Hopefully, you’re catching on by now. The overflow is set to hidden, which ensures these lines aren’t seen because they exist outside the grid container’s edge. All this crazy stuff that people try and do with :nth() selectors and media queries is entirely unnecessary when you hide the overflow junk.

That’s it! Simple, Efficient, Flexible, Elegant, & Maintainable

We’ve accomplished our goal!

Here’s the full code:

.grid {
  
  // Locally scoped variables
  --gap: 2rem;
  --line-offset: calc(var(--gap) / 2);
  --line-thickness: 2px;
  --line-color: red;
  
  // Grid layout (Can be anything)
   display: grid;
   grid-template-columns: repeat(3, minmax(0, 1fr));
   overflow: hidden;
   gap: var(--gap);
}

// Make Grid Items Control Absolute Pseudo Positioning
.grid__item {
   position: relative;
}

// Pseudo Element Shared Styling
.grid__item::before, 
.grid__item::after {
   content: '';
   position: absolute;
   background-color: var(--line-color);
   z-index: 1;
}

// Row Borders
.grid__item::after {
  inline-size: 100vw;
  block-size: var(--line-thickness);
  inset-inline-start: 0;
  inset-block-start: calc(var(--line-offset) * -1);
}

// Column Borders
.grid__item::before {
  inline-size: var(--line-thickness);
  block-size: 100vh;
  inset-inline-start: calc(var(--line-offset) * -1);
}Code language: PHP (php)

And here’s a CodePen:

See the Pen Internal Grid "Borders" With CSS Grid by Kevin Geary (@geary-co) on CodePen.

I’ve seen many people attempt to achieve this design, and I’m pretty confident that the above approach is the most elegant and flexible.
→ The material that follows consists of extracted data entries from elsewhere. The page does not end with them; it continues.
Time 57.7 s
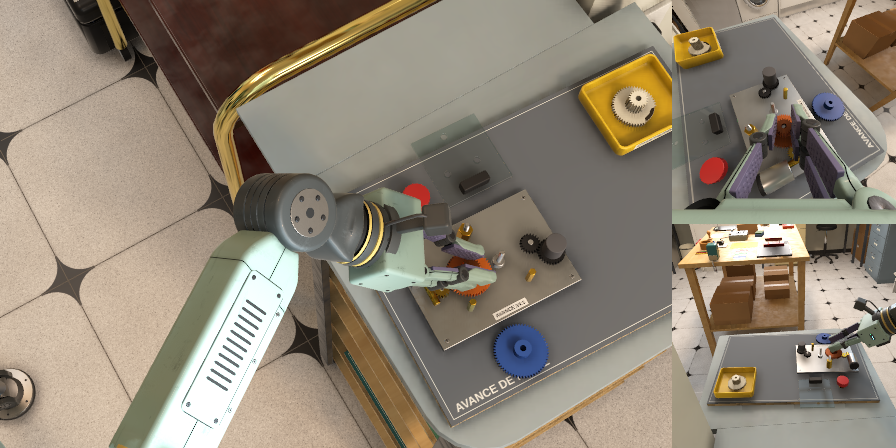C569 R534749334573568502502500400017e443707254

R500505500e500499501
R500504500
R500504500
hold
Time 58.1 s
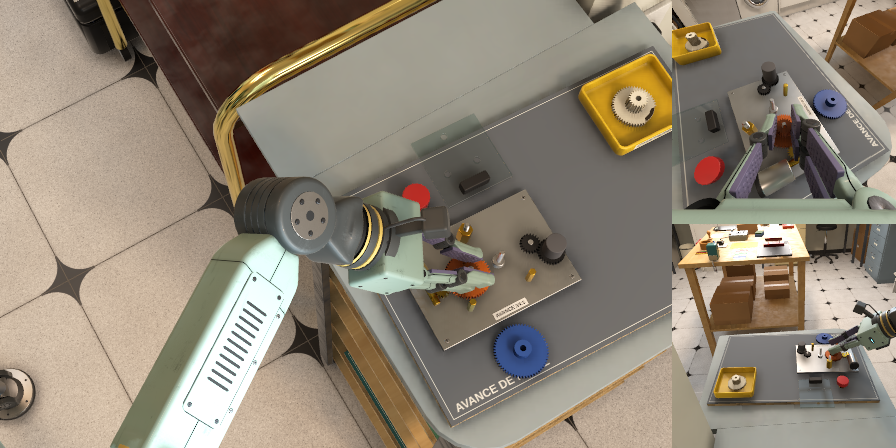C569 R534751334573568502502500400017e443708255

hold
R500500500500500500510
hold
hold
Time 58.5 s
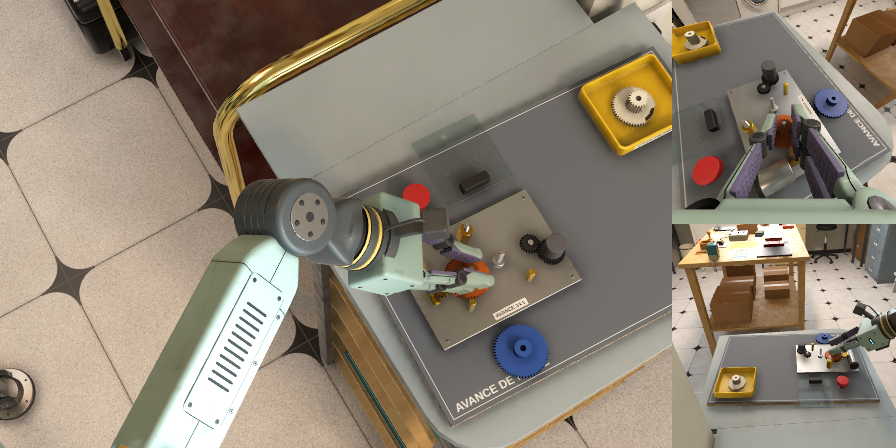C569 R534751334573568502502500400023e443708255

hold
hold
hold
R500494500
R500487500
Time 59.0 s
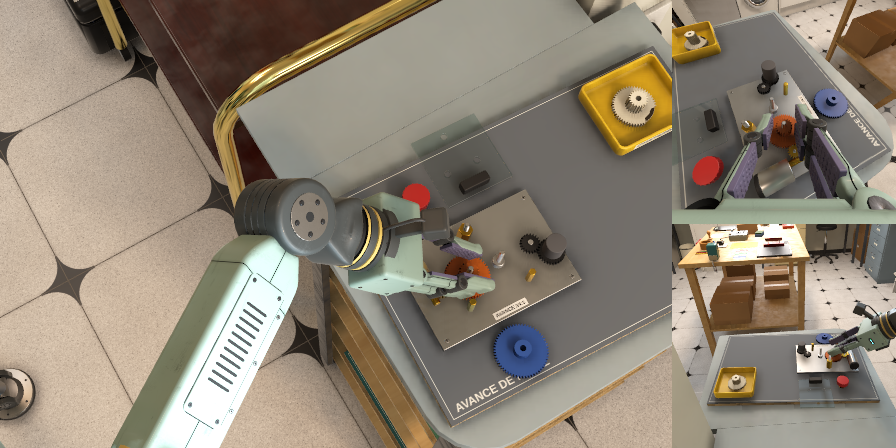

In fact, it’s almost so simple that it feels like cheating.

Go ahead, try to break it!

  • Use an uneven number of grid items (don’t fill the grid). Still works!
  • Change the number of grid columns. Still works!
  • Check your breakpoints. Still works! No adjustments are needed.
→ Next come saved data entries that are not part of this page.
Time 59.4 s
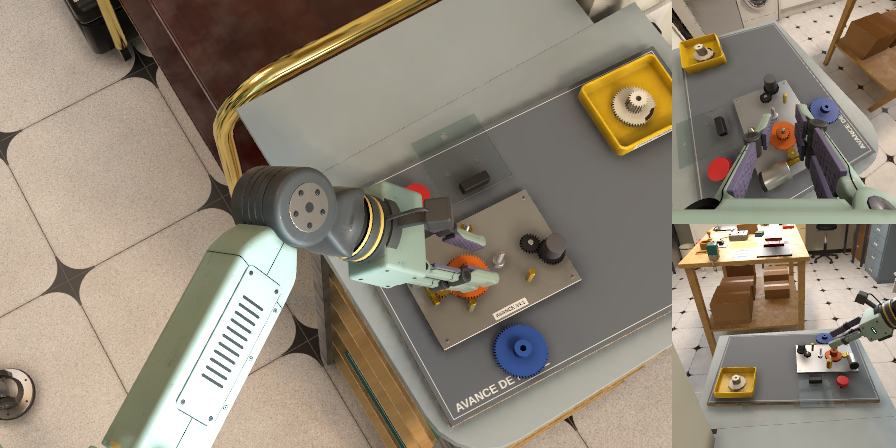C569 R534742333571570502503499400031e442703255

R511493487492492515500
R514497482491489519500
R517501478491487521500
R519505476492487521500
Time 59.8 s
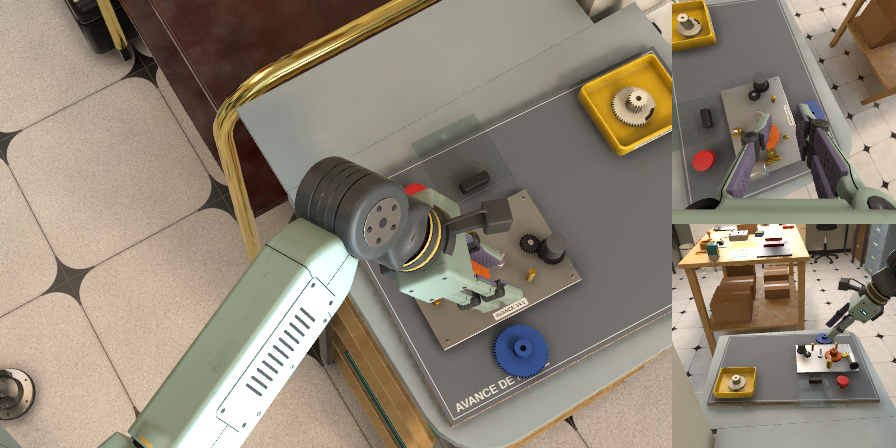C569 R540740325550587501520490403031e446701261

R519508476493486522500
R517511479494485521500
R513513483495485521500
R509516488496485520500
What if I don’t want grid borders on mobile?

No problem! Just wrap all the pseudo-element stuff in a min-width media query.

Any questions?

join the conversation

15 comments

  • Dom Eccleston

    Thanks for sharing this!

    I’ve found that this doesn’t work with borders that have an opacity of less than one: the borders will visibly be stacked on top of one another, creating an inconsistent effect. You can see what I mean here: https://ibb.co/87PPm23

  • Peter Wise

    Another interesting alternative… just use the grid gap for the line color and make the box padding bigger:
    https://codepen.io/squarecandy-1472176736/pen/MWxKPVa

    * Zero psudo-elements
    * no reliance on overflow:hidden
    * grid-tastic!

  • I believe that vh and vw are “viewport height” and “viewport width” not “vertical height” and “vertical width”.

    Looks like using 100vw and 100vh is rendering very very long lines but they are just getting cropped properly due to the overflow:hidden. But if your box content is ever taller than the current viewport height it’s going to break.
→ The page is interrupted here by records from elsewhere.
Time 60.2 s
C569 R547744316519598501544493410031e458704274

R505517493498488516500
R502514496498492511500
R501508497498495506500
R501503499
    I would recommend using something like this instead:
    block-size: calc( 100% + var(–gap) );

    • A

      Percent doesn’t work here. It has to be viewport units. If the the box content is ever going to be taller than the current viewport height, you just extend the viewport units beyond 100. Something can be 1000vh if you want it to be — there’s no breakage here.

  • “Go ahead, try to break it!”

    It breaks if the last row isn’t full, and the grid takes up more than your screen height, due to 100vh no longer being sufficient for the last vertical line. You can see this in the code pen by deleting the last item and resizing to ensure it doesn’t all fit at once.

    • A

      The last row not being full doesn’t break it. You may not personally like the fact that the grid remains even when there’s only one item in the last row, but I personally think it looks dumb if the visual grid breaks simply because the last row only has one item. This is just personal preference.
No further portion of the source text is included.